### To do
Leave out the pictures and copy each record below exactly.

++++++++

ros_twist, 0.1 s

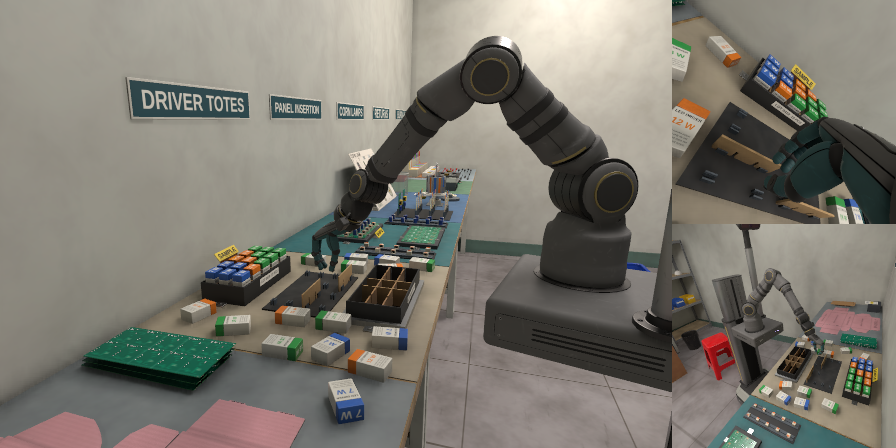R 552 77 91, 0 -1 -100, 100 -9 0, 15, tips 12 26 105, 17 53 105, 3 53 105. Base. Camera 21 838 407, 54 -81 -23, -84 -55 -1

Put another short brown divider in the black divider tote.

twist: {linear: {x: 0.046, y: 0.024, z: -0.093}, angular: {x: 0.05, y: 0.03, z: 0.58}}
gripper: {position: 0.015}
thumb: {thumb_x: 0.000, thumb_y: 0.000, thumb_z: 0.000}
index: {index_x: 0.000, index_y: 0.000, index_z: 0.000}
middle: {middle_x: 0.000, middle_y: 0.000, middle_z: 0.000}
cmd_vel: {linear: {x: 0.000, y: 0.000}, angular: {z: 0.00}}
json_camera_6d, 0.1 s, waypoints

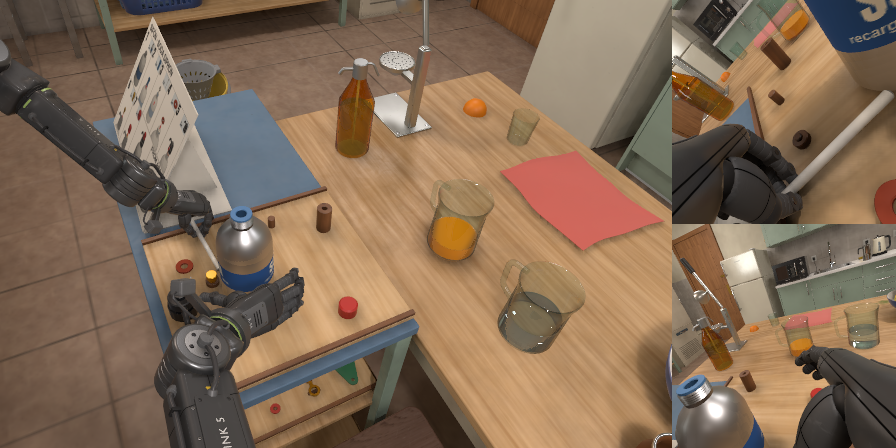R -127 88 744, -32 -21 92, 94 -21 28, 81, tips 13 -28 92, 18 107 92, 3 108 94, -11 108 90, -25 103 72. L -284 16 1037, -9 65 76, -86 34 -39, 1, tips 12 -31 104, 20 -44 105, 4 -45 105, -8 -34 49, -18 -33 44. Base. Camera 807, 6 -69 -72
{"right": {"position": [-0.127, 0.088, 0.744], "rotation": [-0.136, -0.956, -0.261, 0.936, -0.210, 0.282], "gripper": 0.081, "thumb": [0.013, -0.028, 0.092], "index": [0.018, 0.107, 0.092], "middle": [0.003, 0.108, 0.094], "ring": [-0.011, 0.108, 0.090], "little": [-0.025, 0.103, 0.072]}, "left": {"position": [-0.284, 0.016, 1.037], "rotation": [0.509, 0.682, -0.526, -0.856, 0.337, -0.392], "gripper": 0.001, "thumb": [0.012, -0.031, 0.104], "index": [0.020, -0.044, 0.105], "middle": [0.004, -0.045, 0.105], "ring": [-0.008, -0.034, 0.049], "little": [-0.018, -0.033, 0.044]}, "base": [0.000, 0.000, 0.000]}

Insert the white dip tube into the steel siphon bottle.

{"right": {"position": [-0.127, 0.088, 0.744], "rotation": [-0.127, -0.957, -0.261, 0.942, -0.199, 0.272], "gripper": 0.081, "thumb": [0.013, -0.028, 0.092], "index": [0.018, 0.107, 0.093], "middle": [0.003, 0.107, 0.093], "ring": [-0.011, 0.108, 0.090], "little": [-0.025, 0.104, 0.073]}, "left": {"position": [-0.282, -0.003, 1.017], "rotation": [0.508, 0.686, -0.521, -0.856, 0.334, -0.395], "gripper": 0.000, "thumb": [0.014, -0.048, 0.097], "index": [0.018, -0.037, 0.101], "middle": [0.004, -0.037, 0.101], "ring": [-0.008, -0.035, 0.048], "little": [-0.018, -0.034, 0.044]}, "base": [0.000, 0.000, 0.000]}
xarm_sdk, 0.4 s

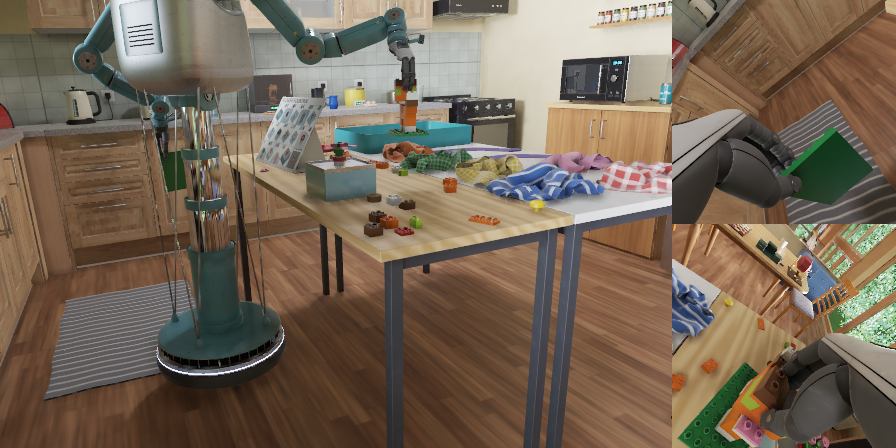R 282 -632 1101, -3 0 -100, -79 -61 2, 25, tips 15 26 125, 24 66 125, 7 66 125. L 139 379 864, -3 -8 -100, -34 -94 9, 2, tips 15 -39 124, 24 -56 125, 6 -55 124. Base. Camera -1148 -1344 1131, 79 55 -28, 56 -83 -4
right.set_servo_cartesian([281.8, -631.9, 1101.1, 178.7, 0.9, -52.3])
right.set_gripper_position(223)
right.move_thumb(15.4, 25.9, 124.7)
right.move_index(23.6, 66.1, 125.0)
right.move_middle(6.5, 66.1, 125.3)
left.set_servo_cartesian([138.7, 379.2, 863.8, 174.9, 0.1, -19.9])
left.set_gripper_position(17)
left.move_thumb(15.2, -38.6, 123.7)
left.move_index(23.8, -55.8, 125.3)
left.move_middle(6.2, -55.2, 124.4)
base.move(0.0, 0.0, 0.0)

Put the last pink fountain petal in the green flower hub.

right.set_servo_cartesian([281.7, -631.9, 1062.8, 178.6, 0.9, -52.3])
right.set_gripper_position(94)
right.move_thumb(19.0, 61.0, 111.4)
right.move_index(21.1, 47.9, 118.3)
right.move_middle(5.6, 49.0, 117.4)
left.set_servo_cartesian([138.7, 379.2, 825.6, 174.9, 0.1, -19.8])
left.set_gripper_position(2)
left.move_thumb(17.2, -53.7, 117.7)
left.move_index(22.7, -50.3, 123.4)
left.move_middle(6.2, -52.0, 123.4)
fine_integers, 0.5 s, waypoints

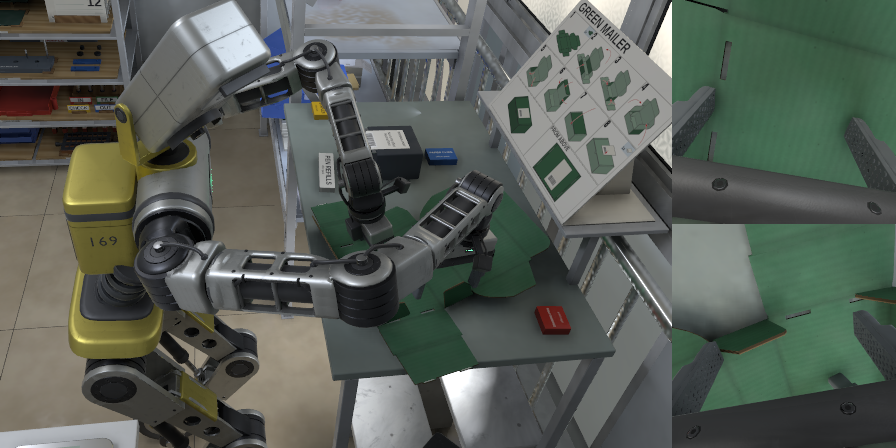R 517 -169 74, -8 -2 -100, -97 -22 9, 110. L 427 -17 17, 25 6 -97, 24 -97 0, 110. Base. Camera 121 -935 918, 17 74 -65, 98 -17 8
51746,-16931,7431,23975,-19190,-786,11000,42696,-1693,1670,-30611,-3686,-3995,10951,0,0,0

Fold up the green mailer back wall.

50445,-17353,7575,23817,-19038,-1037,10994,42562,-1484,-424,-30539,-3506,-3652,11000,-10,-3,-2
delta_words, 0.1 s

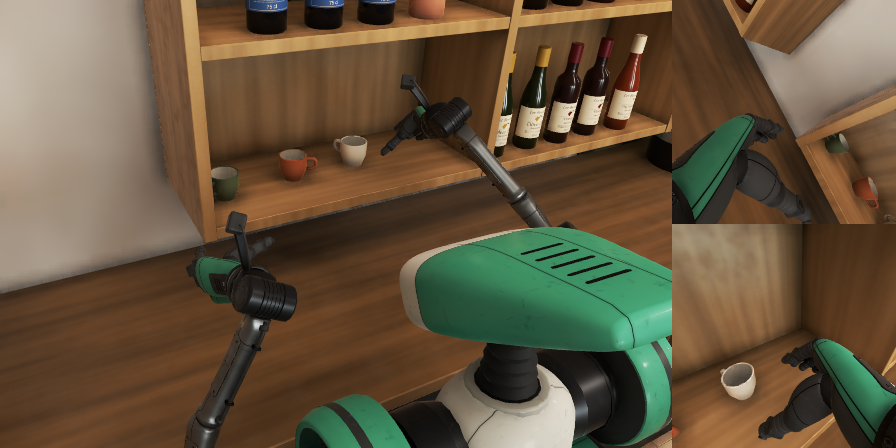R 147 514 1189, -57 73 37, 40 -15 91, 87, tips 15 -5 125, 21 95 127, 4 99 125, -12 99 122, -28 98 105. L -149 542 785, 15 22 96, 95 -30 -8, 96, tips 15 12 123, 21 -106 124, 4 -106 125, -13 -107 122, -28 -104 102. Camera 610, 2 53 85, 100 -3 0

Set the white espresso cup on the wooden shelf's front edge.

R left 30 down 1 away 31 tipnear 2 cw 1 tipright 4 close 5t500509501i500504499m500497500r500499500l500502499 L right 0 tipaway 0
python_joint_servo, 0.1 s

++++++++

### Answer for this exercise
ros_twist, 0.1 s

R 552 77 91, 0 -1 -100, 100 -9 0, 15, tips 12 26 105, 17 53 105, 3 53 105. Base. Camera 21 838 407, 54 -81 -23, -84 -55 -1

Put another short brown divider in the black divider tote.

twist: {linear: {x: 0.046, y: 0.024, z: -0.093}, angular: {x: 0.05, y: 0.03, z: 0.58}}
gripper: {position: 0.015}
thumb: {thumb_x: 0.000, thumb_y: 0.000, thumb_z: 0.000}
index: {index_x: 0.000, index_y: 0.000, index_z: 0.000}
middle: {middle_x: 0.000, middle_y: 0.000, middle_z: 0.000}
cmd_vel: {linear: {x: 0.000, y: 0.000}, angular: {z: 0.00}}
json_camera_6d, 0.1 s, waypoints

R -127 88 744, -32 -21 92, 94 -21 28, 81, tips 13 -28 92, 18 107 92, 3 108 94, -11 108 90, -25 103 72. L -284 16 1037, -9 65 76, -86 34 -39, 1, tips 12 -31 104, 20 -44 105, 4 -45 105, -8 -34 49, -18 -33 44. Base. Camera 807, 6 -69 -72
{"right": {"position": [-0.127, 0.088, 0.744], "rotation": [-0.136, -0.956, -0.261, 0.936, -0.210, 0.282], "gripper": 0.081, "thumb": [0.013, -0.028, 0.092], "index": [0.018, 0.107, 0.092], "middle": [0.003, 0.108, 0.094], "ring": [-0.011, 0.108, 0.090], "little": [-0.025, 0.103, 0.072]}, "left": {"position": [-0.284, 0.016, 1.037], "rotation": [0.509, 0.682, -0.526, -0.856, 0.337, -0.392], "gripper": 0.001, "thumb": [0.012, -0.031, 0.104], "index": [0.020, -0.044, 0.105], "middle": [0.004, -0.045, 0.105], "ring": [-0.008, -0.034, 0.049], "little": [-0.018, -0.033, 0.044]}, "base": [0.000, 0.000, 0.000]}

Insert the white dip tube into the steel siphon bottle.

{"right": {"position": [-0.127, 0.088, 0.744], "rotation": [-0.127, -0.957, -0.261, 0.942, -0.199, 0.272], "gripper": 0.081, "thumb": [0.013, -0.028, 0.092], "index": [0.018, 0.107, 0.093], "middle": [0.003, 0.107, 0.093], "ring": [-0.011, 0.108, 0.090], "little": [-0.025, 0.104, 0.073]}, "left": {"position": [-0.282, -0.003, 1.017], "rotation": [0.508, 0.686, -0.521, -0.856, 0.334, -0.395], "gripper": 0.000, "thumb": [0.014, -0.048, 0.097], "index": [0.018, -0.037, 0.101], "middle": [0.004, -0.037, 0.101], "ring": [-0.008, -0.035, 0.048], "little": [-0.018, -0.034, 0.044]}, "base": [0.000, 0.000, 0.000]}
xarm_sdk, 0.4 s

R 282 -632 1101, -3 0 -100, -79 -61 2, 25, tips 15 26 125, 24 66 125, 7 66 125. L 139 379 864, -3 -8 -100, -34 -94 9, 2, tips 15 -39 124, 24 -56 125, 6 -55 124. Base. Camera -1148 -1344 1131, 79 55 -28, 56 -83 -4
right.set_servo_cartesian([281.8, -631.9, 1101.1, 178.7, 0.9, -52.3])
right.set_gripper_position(223)
right.move_thumb(15.4, 25.9, 124.7)
right.move_index(23.6, 66.1, 125.0)
right.move_middle(6.5, 66.1, 125.3)
left.set_servo_cartesian([138.7, 379.2, 863.8, 174.9, 0.1, -19.9])
left.set_gripper_position(17)
left.move_thumb(15.2, -38.6, 123.7)
left.move_index(23.8, -55.8, 125.3)
left.move_middle(6.2, -55.2, 124.4)
base.move(0.0, 0.0, 0.0)

Put the last pink fountain petal in the green flower hub.

right.set_servo_cartesian([281.7, -631.9, 1062.8, 178.6, 0.9, -52.3])
right.set_gripper_position(94)
right.move_thumb(19.0, 61.0, 111.4)
right.move_index(21.1, 47.9, 118.3)
right.move_middle(5.6, 49.0, 117.4)
left.set_servo_cartesian([138.7, 379.2, 825.6, 174.9, 0.1, -19.8])
left.set_gripper_position(2)
left.move_thumb(17.2, -53.7, 117.7)
left.move_index(22.7, -50.3, 123.4)
left.move_middle(6.2, -52.0, 123.4)
fine_integers, 0.5 s, waypoints

R 517 -169 74, -8 -2 -100, -97 -22 9, 110. L 427 -17 17, 25 6 -97, 24 -97 0, 110. Base. Camera 121 -935 918, 17 74 -65, 98 -17 8
51746,-16931,7431,23975,-19190,-786,11000,42696,-1693,1670,-30611,-3686,-3995,10951,0,0,0

Fold up the green mailer back wall.

50445,-17353,7575,23817,-19038,-1037,10994,42562,-1484,-424,-30539,-3506,-3652,11000,-10,-3,-2
delta_words, 0.1 s

R 147 514 1189, -57 73 37, 40 -15 91, 87, tips 15 -5 125, 21 95 127, 4 99 125, -12 99 122, -28 98 105. L -149 542 785, 15 22 96, 95 -30 -8, 96, tips 15 12 123, 21 -106 124, 4 -106 125, -13 -107 122, -28 -104 102. Camera 610, 2 53 85, 100 -3 0

Set the white espresso cup on the wooden shelf's front edge.

R left 30 down 1 away 31 tipnear 2 cw 1 tipright 4 close 5t500509501i500504499m500497500r500499500l500502499 L right 0 tipaway 0
python_joint_servo, 0.1 s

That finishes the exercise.